I used a version of this on both the AT and PCT. My main food resupply
came from home, but I mailed a "carry-forward" box to myself at each "next"
resupply stop. The carry-forward box started out as a cardboard box (which
quickly fell apart) and wound up as a light-weight plastic tool box (could
be locked, had a handle for easy carrying, same box lasted for both hikes).
At first we just put "spare" stuff in it (toenail clippers, extra duct
tape, boot dope, hair clippers, filter elements, etc.), but it quickly
filled up with odds and ends (mostly food!) that we knew we might want at
the next stop or that we were too cheap to throw away <g>. One of my
favorite items in the carry-forward box was a big bottle of aloe gel...my
son and I used all of it during our PCT hike.
>...We found ourselves captive a couple times where we had to wait or slow
>down >or hustle like heck to make post office hours....
JUST "a couple times" <VBG>? It seems that we kept getting ourselves on a
schedule that GUARANTEED that we would hit town just after the Post Office
closed for the weekend!
The carry-forward box turned out to be a bit of a hinderance here. We
wanted to be able to pick up our mail drop when we hit town, use the stuff
in the carry-forward box, and then mail the carry-forward box to the next
resupply point as we left town. Often that was in on one day, stay
overnight, and then out the next morning. Unfortunately, when you did it
this way, BOTH days had to be "open" Post Office days <f>. Fortunately,
many of the Post Masters for the itty-bitty Post Offices were quite willing
to drop by and open up on Sunday so we could get/mail our stuff <g>.
We modified our approach during the last part of our PCT hike: we mailed
the carry-forward box to every other resupply point and usually stayed
overnight at those towns. We did an "in before b'fast, pick up mail, and
out after lunch" at the ones in between.
>...By buying your food at the larger towns you can save some time, vary
>your >diet, and save $ on postage. Even buying in town and mailing your
>food ahead >may be cheaper than sending the food parcels from your home
This is an interesting approach. I choose to be "interactively" resupplied
by mail for a number of reasons:
I get to prepare all my food ahead of time exactly the way that I like it;
I get significant economies of scale when buying that much food at one time
(my post-hike calculations for the AT and the PCT showed that I spent LESS
money for food on the trail than I would have at home...including the
I still get to adjust my resupply items (with only about a week's lag);
I get to swap out my other gear via the resupply boxes;
I only have to spend a small amount of time at each resupply stop "fussing"
with the resupply stuff:
I don't have to do much (any?) hunting for big stores for resupply items
(even the little Mom/Pops always had the "impulse" odds and ends we picked
up to supplement the mailed box);
and, perhaps most important,
I get to have another trail partner <VBG>! It was a good thing that my
wife was able to be the backbone of our hike. It meant a lot to me to know
that the occasional surprise "experiment" (have you ever tried dehydrated
mince meat...or dehydrated creamed corn...or dehydrated bagels...) meant
she was staying involved in our day-to-day thru-hiker's life. She truly
was a real part of the hike...shoot... she offers to show the trail slides
to visiting victims as often as my son or I do...<g>
I realize that not everybody wants to have close home support during their
thru-hike. Sometimes feeling completely "cut loose" is an important part
of "hiking your own hike" <g>. Sometimes there just isn't anybody
available to do the support logistics (I met one thru-hiker on the AT whose
support friend decided to take up an opportunity to go on a long Caribbean
cruise in the middle of his thru-hike!). Sometimes we just don't have the
time (inclination, ability, etc.) to do the up-front planning/prep needed
to be able to coordinate closely with a stay-at-home supporter (who really
might not have a clue as to what kind of support you truly need).

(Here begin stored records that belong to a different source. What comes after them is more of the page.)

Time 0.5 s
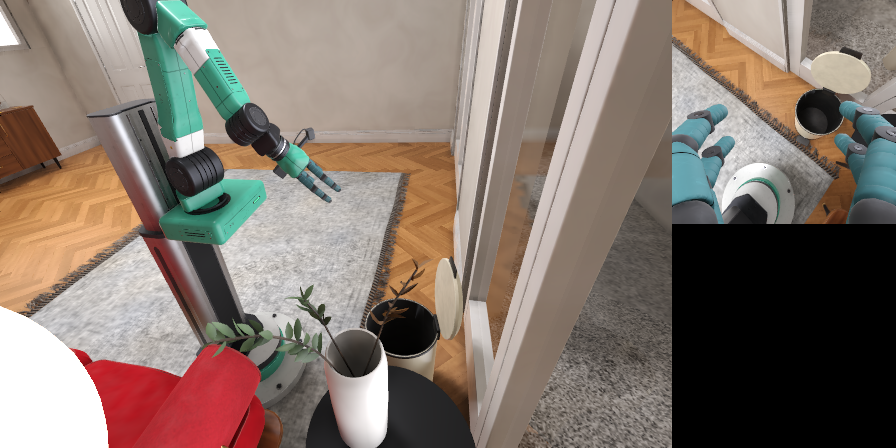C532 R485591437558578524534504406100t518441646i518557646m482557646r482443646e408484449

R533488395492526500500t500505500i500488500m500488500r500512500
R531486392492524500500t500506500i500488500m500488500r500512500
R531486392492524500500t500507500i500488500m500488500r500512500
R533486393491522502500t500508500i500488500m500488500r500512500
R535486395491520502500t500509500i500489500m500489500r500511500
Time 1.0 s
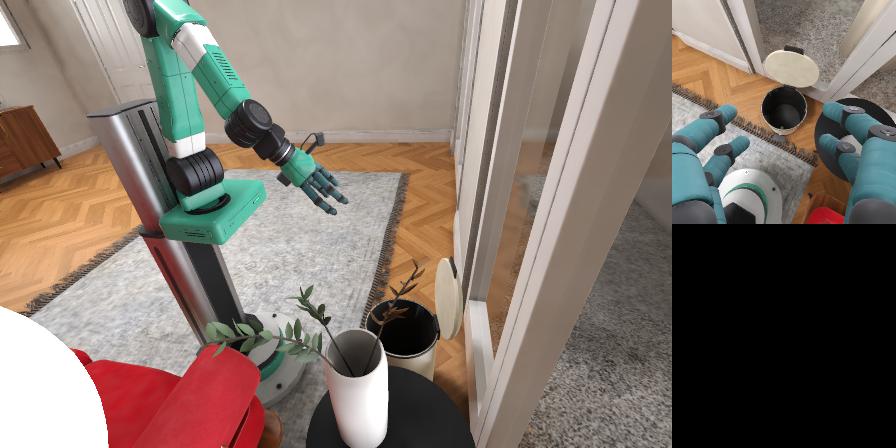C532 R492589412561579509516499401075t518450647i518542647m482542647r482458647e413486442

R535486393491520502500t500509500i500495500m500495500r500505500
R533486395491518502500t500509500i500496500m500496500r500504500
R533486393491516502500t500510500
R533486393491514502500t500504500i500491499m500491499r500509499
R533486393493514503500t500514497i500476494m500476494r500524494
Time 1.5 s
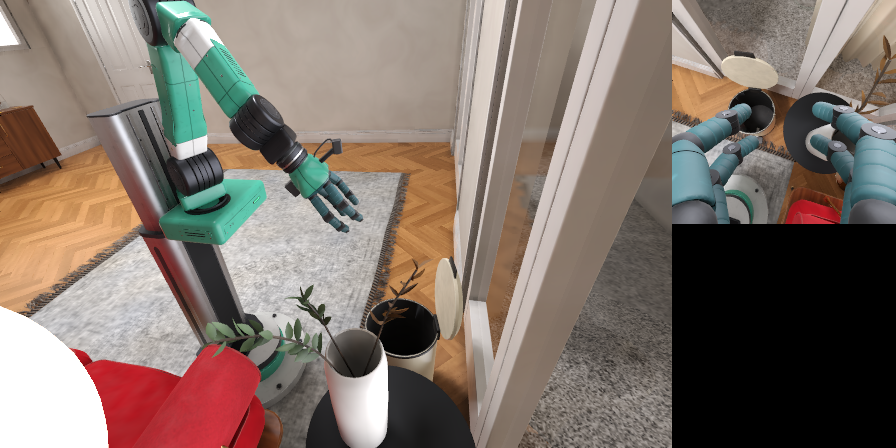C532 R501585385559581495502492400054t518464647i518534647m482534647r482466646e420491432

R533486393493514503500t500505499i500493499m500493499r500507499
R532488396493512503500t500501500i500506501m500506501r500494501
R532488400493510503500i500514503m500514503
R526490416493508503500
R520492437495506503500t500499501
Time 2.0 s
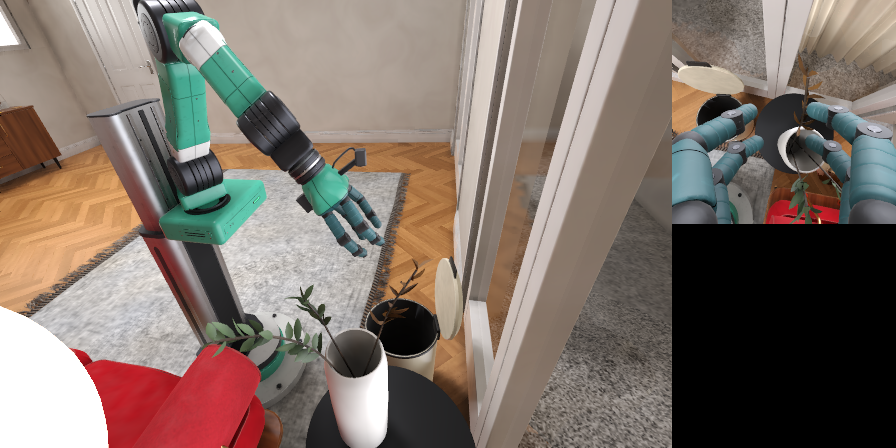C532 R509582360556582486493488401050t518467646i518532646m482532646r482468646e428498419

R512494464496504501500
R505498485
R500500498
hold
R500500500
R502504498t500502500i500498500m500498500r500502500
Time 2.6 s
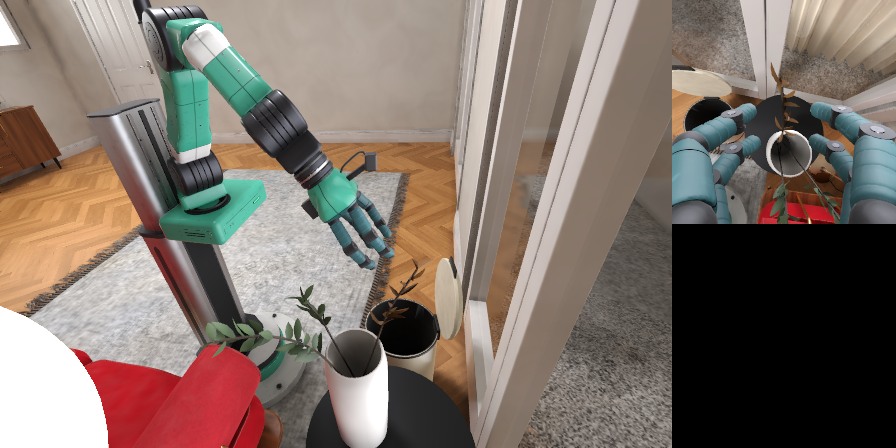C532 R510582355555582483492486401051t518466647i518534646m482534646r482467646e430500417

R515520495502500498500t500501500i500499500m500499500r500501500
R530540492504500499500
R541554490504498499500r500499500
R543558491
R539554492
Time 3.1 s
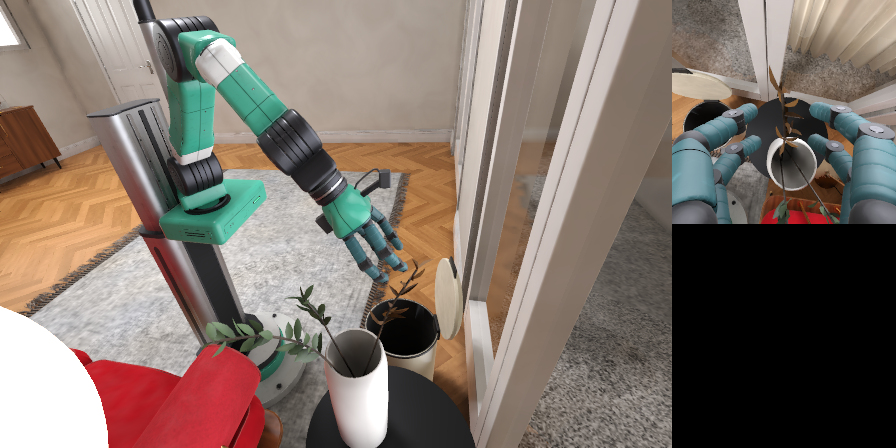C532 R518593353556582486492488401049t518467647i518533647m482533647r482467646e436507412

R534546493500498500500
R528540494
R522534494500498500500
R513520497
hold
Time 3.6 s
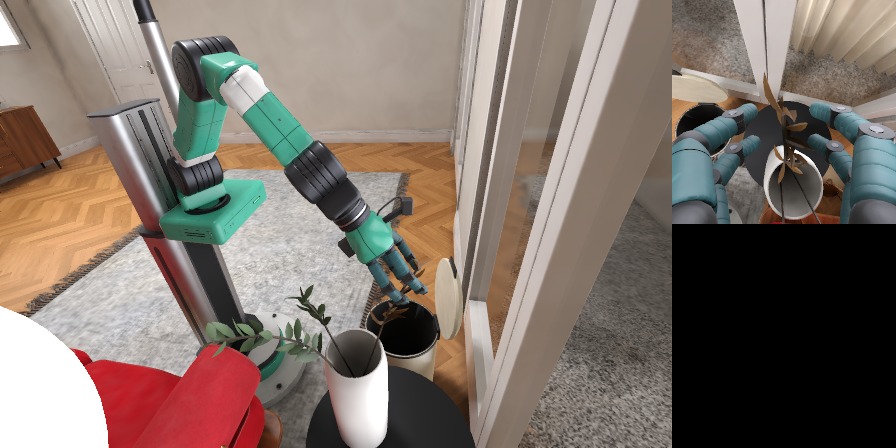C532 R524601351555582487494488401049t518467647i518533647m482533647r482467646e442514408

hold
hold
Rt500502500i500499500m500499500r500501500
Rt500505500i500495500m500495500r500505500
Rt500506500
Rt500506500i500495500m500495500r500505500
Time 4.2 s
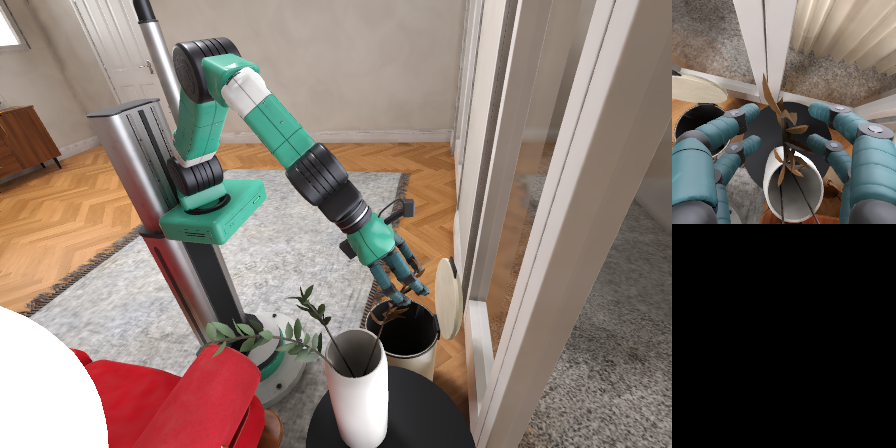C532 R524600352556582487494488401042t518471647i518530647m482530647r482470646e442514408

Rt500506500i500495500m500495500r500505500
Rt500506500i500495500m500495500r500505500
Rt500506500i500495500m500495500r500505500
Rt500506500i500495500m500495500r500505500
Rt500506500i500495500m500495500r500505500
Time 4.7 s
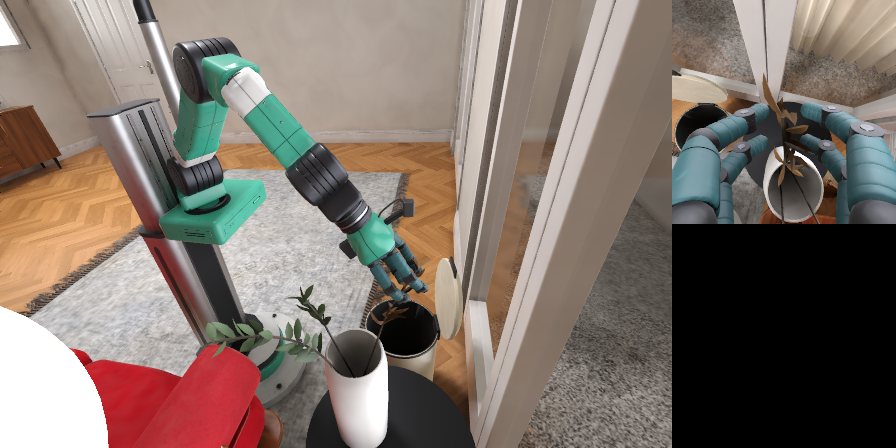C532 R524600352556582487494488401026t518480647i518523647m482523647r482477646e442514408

I think that your idea is a good alternative to simply foraging in the
trailside stores (or always having to hitch to a real store) at each
resupply. You still get to adjust your mix/match of resupply items fairly
frequently (as often as you do the "mail-ahead" thing)...a little careful
planning could allow you an opportunity to do a mail-ahead each time you
get into different trail conditions that might change your resupply needs
(cold/hot, wet/dry, etc.). You might even get to take advantage of some
cheaper bulk-buying at each mail-ahead point. There might even be a way to
send some bulk/scarce items (that you KNOW you will be using) to the
mail-ahead towns to guarantee their availability when you start to make up
the mail-ahead boxes. Doing the mail-ahead thing could even be a dandy
"excuse" to do a couple days at a place with a jacuzzi and a pizza joint
>...When we got to Skykomish , after 3 days of rain, there wasn't even a
>>laundromat- we went all the way to Salton...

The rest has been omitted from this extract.